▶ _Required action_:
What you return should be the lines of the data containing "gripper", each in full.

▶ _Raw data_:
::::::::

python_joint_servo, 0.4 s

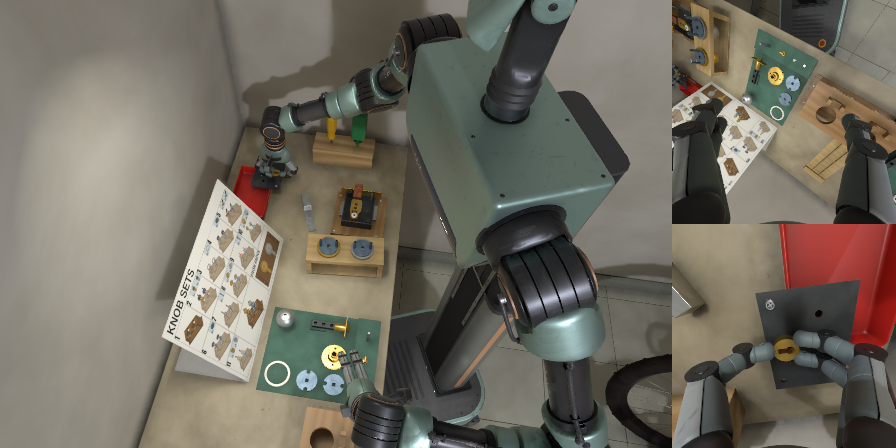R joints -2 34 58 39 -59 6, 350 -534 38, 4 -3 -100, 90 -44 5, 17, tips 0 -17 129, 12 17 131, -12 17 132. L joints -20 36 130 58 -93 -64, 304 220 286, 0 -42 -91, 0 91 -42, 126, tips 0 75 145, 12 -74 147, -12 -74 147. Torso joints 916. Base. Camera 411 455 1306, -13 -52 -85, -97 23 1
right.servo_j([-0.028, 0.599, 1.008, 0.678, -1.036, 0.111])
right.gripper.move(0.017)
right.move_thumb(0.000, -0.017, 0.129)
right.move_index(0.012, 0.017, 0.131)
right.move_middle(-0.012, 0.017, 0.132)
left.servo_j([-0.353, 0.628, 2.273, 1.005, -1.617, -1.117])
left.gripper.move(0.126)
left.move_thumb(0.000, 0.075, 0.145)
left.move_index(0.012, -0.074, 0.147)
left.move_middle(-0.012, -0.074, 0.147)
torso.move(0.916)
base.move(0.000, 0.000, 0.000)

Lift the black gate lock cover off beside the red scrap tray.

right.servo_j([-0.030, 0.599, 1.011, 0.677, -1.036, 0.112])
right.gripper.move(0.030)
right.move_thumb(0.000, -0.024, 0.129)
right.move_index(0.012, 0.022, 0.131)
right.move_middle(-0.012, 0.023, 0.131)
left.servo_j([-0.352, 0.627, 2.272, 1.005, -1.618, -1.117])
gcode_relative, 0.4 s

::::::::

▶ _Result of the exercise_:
right.gripper.move(0.017)
left.gripper.move(0.126)
right.gripper.move(0.030)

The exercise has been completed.